In Fiji at last
Landing in Nadi, Fiji was disappointment. It was normal but as soon as I walked across the threshold of the aircraft door and into the sunshine and warm tropical air I knew I was in a different place. That was my first impression of Fiji and when I turned around to look at the enormous aircraft I had just exited from I caught my first glimpse of the Nadi Mountains. They are rugged, sharp and distinct from any I have seen in North America.
Fiji is part of the Pacific Ocean’s “Ring of Fire,” a large collection of current and extinct volcanoes. Think of Fiji as Hawaii’s southern brother. Fiji is a continental island that rests on its own plate. The oldest rocks in Fiji are about 40,000,000 years old. The island nation is made up of some 300 islands (at high tide) scattered over a small corner of the South Pacific. The higher islands are mostly made of basalt while the smaller atolls of reef formed limestone. The basalt, unlike the granite of New England, is relatively soft and porous. Weathering by wind and rain has given them a sharper, more vertical edge than the more rounded slopes we are used to in the north east coast of North America. Most of the islands of the south Pacific have this same geological look and feel. Tahiti, for example has a similar geological structure.
The island of Viti Levu, the main island in Fiji, is surprisingly large, about 100 miles (160 km) in diameter at its widest spot. To get to Suva, where I was going on business was 200 km (125 miles) by car but the company I was working for had made arrangements for me to fly to the airport nearest Suva at Nausori. The airport at Nadi is like every other international airport in the world. People speak English, the signs are in English and the Duty Free shops has the same overpriced merchandise found in any Duty Free shop anywhere in the world. The Nadi airport is not Fiji.
I had a window seat for the uneventful flight from Nadi to Nausori. From my seat I could see the tall ridges and valleys, roads and farmland, villages and dense jungle. The interior of the island is very thinly populated. The few roads I could see from my window were obviously dirt tracts leading along the valley bottom to small hamlets generally near a lake or on a river. As we descended into the Nausori airport we followed the Waimanu river as it grew from a relatively small stream to a large river navigable by fishing boats. The first thing that stuck me after landing at Nausori was how small the airport was and how quickly I could find a cab. My next surprise (and it should not have been a surprise) was that the Fijians drive on the wrong, that is British, side of the street.

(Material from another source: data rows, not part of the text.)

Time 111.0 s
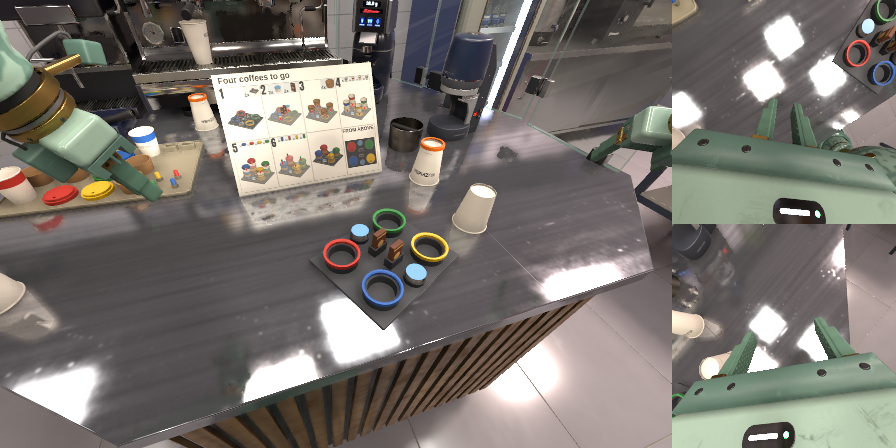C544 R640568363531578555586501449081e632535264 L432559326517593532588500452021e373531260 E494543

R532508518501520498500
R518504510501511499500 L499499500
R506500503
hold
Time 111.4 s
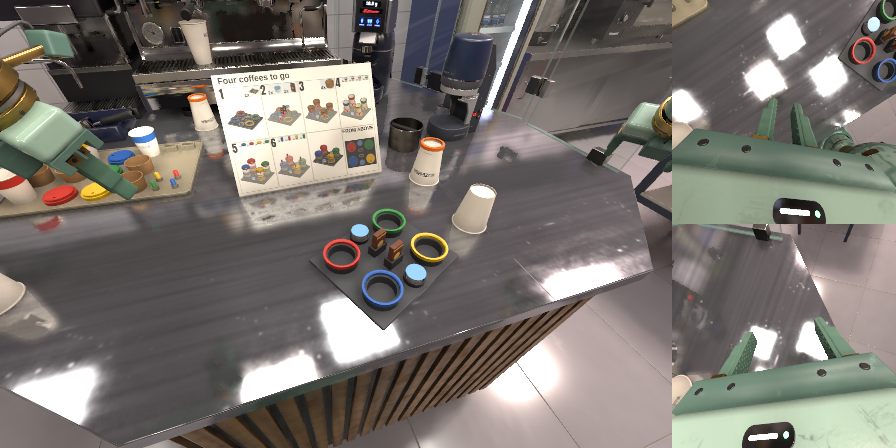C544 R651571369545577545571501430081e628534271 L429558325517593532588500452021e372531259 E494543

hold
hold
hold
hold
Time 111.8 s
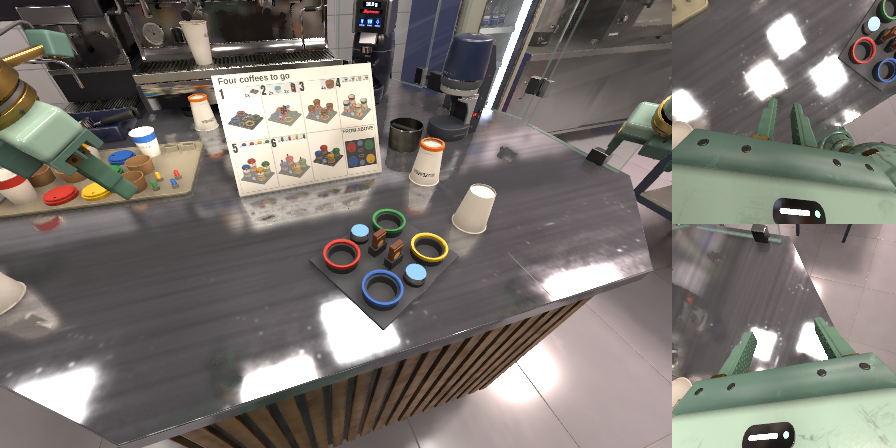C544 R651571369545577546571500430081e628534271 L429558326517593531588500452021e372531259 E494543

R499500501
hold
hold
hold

The first five miles of my cab ride to Suva were more “white knuckle” than any part of the plane ride as we swerved around the traffic circles in the wrong direction. Because the major bridge over the river was being rebuilt we had to detour several miles around and through the construction. Like all construction projects there were a lot of workers supervising and a very few actually working. I mentioned this to my driver who remarked that this happened everywhere not just in Fiji. He was right of course but the number of laborers was astonishing. In a country like Fiji where the average income per capita is something like $3500 U.S. Dollars it’s cheaper to hire more laborers than it is to hire heavy machinery.

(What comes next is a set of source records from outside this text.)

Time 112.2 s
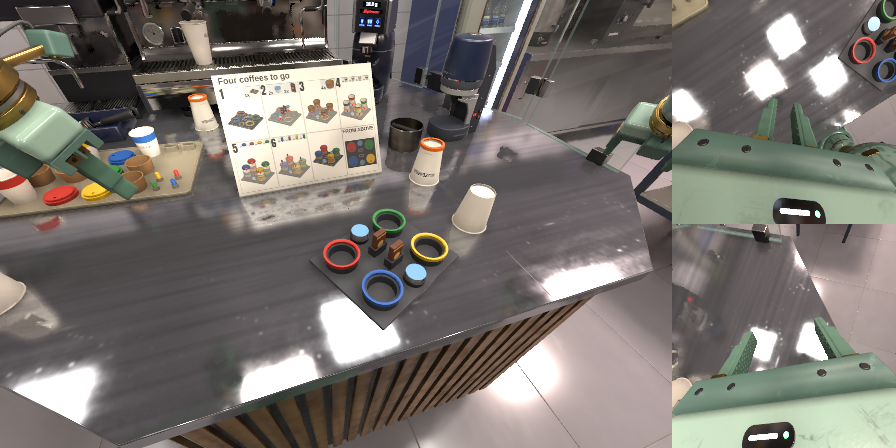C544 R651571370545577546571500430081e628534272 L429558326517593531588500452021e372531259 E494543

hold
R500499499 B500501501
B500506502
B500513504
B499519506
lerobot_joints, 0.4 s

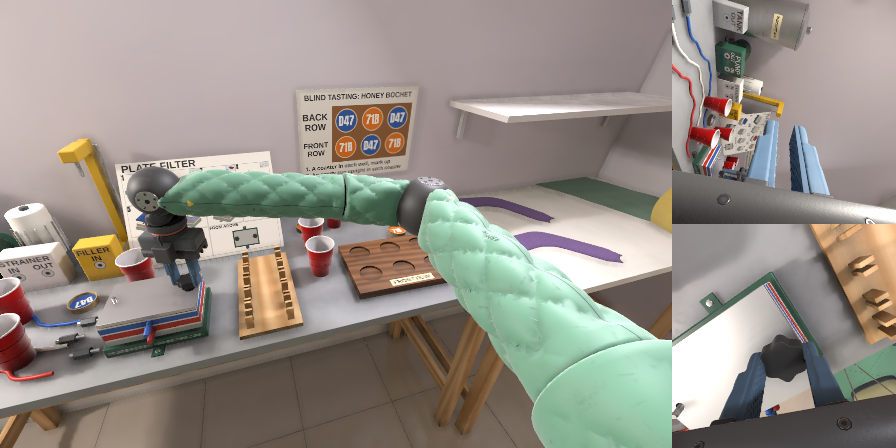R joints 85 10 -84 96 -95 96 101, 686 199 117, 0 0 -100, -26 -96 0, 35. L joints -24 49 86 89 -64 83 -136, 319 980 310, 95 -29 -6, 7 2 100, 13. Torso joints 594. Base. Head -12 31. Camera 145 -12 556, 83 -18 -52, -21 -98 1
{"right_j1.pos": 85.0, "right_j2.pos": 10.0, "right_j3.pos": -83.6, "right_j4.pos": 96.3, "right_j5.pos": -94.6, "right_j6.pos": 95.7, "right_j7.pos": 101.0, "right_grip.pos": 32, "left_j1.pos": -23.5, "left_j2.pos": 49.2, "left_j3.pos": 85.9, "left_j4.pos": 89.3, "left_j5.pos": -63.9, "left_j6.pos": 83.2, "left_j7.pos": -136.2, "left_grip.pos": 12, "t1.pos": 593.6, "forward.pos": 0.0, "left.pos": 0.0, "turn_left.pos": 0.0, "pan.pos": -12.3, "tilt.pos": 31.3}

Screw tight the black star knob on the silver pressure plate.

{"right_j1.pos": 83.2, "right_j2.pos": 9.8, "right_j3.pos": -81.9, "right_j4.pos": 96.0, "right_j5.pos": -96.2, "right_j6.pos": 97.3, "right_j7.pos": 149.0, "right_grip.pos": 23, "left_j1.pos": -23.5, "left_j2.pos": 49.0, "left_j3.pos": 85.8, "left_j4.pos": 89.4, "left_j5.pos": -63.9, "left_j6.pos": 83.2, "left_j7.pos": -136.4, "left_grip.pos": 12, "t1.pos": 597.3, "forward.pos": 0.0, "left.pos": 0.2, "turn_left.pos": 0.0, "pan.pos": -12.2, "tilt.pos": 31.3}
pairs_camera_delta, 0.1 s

Fiji is very clean. I’m not sure why that surprised me but it is a lot cleaner than most cities in the US. I can walk down any street in America and find trash on the ground every few feet, you can walk down any street in Fiji and you won’t. It is enough of a difference to be startling. Then there is the smell. Fiji has a unique smell. It’s the combined smell of burning palm fronds and hardwood. Many people in Fiji don’t cook on stoves but rather on a small “hibachi” outdoors. This is true even if they have electricity and surprisingly it is also true inside Suva itself. There is the light scent of burning wood, slightly acrid but not unpleasant that hangs over the entire island.
As we drove into Suva we passed what my driver called “worker housing” or what we would call a housing project. This project had one-room apartments with cinderblock walls, tile floors, electricity and nothing else. Facilities with water, including a row of outhouses with flush toilets, were in a separate cluster away from the main cluster of buildings. There is no hot water here only cold. Hot water is what you make over a little electric stove inside your apartment or on a “hibachi” in the courtyard below. The good news is that it rarely gets above 85 degrees or below 72 degrees Fahrenheit so you don’t really need an air conditioner or any kind of heating. From this point of view Fiji is paradise. I’m not sure if there aren’t mosquitoes in Fiji or if there is an aggressive spraying program but I got bit only once and that was in Nadi not Suva.